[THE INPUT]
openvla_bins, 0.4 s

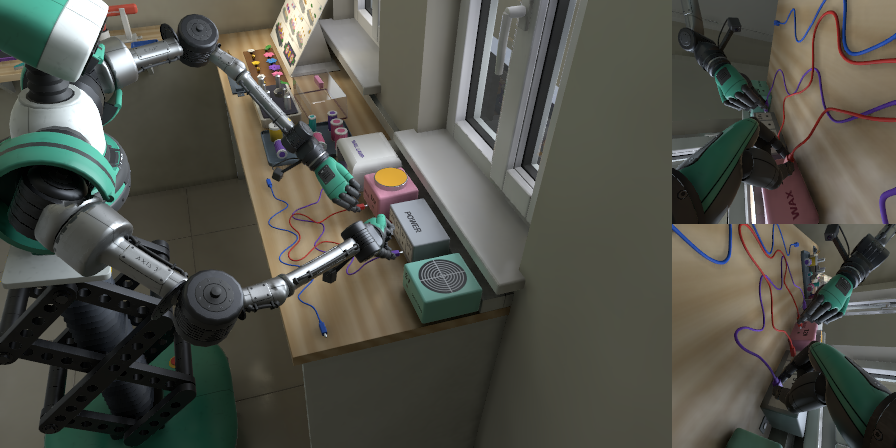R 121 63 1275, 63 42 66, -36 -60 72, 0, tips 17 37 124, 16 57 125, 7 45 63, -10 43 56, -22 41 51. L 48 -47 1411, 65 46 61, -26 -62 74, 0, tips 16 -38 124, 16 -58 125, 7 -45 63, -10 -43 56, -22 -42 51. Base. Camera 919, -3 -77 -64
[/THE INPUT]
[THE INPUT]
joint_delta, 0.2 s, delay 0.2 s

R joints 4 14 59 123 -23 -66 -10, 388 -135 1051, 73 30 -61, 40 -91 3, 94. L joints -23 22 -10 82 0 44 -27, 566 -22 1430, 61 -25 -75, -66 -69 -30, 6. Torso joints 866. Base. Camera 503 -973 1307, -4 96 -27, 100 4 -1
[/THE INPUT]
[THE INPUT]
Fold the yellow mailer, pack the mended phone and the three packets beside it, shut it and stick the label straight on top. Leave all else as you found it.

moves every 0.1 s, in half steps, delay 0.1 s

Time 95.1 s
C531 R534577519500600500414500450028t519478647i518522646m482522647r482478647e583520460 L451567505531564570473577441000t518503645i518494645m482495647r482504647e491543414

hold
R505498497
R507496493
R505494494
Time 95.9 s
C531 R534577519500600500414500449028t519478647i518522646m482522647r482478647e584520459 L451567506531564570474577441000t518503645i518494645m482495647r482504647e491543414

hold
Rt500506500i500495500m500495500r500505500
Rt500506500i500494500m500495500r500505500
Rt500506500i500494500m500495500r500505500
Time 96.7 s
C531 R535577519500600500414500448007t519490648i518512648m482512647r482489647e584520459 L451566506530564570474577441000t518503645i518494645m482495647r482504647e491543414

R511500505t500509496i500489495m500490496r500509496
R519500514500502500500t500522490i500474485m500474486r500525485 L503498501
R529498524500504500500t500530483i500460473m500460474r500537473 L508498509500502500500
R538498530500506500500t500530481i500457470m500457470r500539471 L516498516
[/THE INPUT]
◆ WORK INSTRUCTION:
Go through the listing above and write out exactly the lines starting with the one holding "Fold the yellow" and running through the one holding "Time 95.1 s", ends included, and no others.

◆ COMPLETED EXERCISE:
Fold the yellow mailer, pack the mended phone and the three packets beside it, shut it and stick the label straight on top. Leave all else as you found it.

moves every 0.1 s, in half steps, delay 0.1 s

Time 95.1 s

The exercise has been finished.